When dealing with large-scale engineering systems, these questions seem to have clear answers as far as it is designed and follows predefined requirements. This is true for some systems, but it is far from being a universal feature, mainly when the infrastructure is heavily dependent on human actions and interactions. Road networks provide an educative example when one tries to understand the formation of traffic jams [28, 29]. Without going into further details, the key for solving the traffic puzzle is not found by looking at what happens in individual cars or in the design of the whole transportation infrastructure. While these aspects are necessary conditions to the formation of the jam, they are not sufficient to explain the phenomenon. The most accepted theory is built upon the interactions between cars and reactions to the individual behaviors within a specific region of the road network: one car slowing down in highly dense highway causes other nearby cars to slow down as well to avoid collisions, which may trigger a traffic jam that will fade away after some time.

This simple example identifies few important characteristics of complex phenomena: they are spatial and temporal, they never reach stable equilibrium states, the context where the individuals interact and their perception are important to individual decisions, and one individual action might cause a local change that might also trigger changes in the global state of the system. The so-called complexity sciences tries to deal with phenomena that present such characteristics [30].

It is also worth pointing out that simplified models for the power grid (like the “DC Power Flow” [31]) have a long-standing tradition in the literature [32, 33]. While they were initially constructed to cope with available computational power limitation, their use is still widespread nowadays with much more powerful computers [34]. For instance, simplified models for the synchronization in the grid as in [35] are an active focus of the research community (e.g. [3638]). Such models are able to predict the stability of the network against perturbations, showing ways to optimize its underlying topology [39]. The study of cascade effects [40, 41] to understand the propagation of blackouts and to find the critical links in the grid can be seen as another, more recent, development based on simplified power system models [42, 43]. An agent-based approach (as in the present work) can be also employed to model a wide range of aspects in the power grid, going from electricity market simulations [44] to very specific appliance usage behavior [45] or even the smart grid system as a whole [46].
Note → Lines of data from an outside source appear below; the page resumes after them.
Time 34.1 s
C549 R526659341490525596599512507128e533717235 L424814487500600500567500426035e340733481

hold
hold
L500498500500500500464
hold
We follow here the idea of using simplified models to understand the complex behavior that arises in the power grid. However, in contrast to the engineering-focused models as in [4750], we concentrate more on the higher level interactions across the different layers of the system. Consequently, we have chosen a model that keeps essential features of the system without having a detailed specification of its entities. For this reason, the nature of our work can be seen as “exploratory”, rather than “performance-optimizer” (in the engineering sense) [51].
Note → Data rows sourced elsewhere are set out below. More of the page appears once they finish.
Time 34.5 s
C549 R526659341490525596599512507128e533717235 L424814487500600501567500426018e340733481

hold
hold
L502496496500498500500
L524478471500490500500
Motivated by a growing literature in complexity sciences in general and their application in engineering systems in specific, this articles presents a new perspective to analyze multilayered, strongly coupled, systems. We construct a simple, while illustrative, multilayer model composed by agents that control a set of resistors in an electrical circuit. These agents play an evolutionary “prisoners’ dilemma” style of game to decide if they should collaborate or not, based on the local information gathered from their communication network, the estimated state of the whole system and their own random selfishness. Our results indicate that: (i) a wave-like behavior at macro-level spatial-temporal dynamics, which is caused by changes in individual behaviors at the decision layer, can only emerge for a specific system size, (ii) the ratio between cooperators and defectors depends on the minimum gain assumed—lower minimal gains lead to less cooperation and vice-versa, (iii) different communication network topologies—ring, Watt-Strogatz-Graph and Barabasi-Albert-Graph [52]—imply different levels of power utilization and fairness at the physical layer, and (iv) a certain level of error in the communication layer induces more cooperative behavior at the decision layer, affecting the physical layer dynamics in terms of power utilization and fairness accordingly.
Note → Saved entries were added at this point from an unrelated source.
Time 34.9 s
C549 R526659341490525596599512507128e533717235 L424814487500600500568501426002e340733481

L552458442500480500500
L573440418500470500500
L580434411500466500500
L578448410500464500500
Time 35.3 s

Before starting, we think it is worth describing the key aspects of the proposed model that will help to understand our results. We also systematized some useful notation in Table 1. More details about the multilayer system proposed here can be found in the Methods section. The implementation of our model can be found under [53].

Agents’ decision process

We assume a discrete-time system such that the changes in the agent behavior occur in time-steps, denoted by . At every time-step t, each agent wants to maximize its own power, so their interactions can be then viewed as a round-based game [15]. To achieve that goal, the agent has three options: add a resistor (defecting), remove it (cooperating), or do nothing (ignoring).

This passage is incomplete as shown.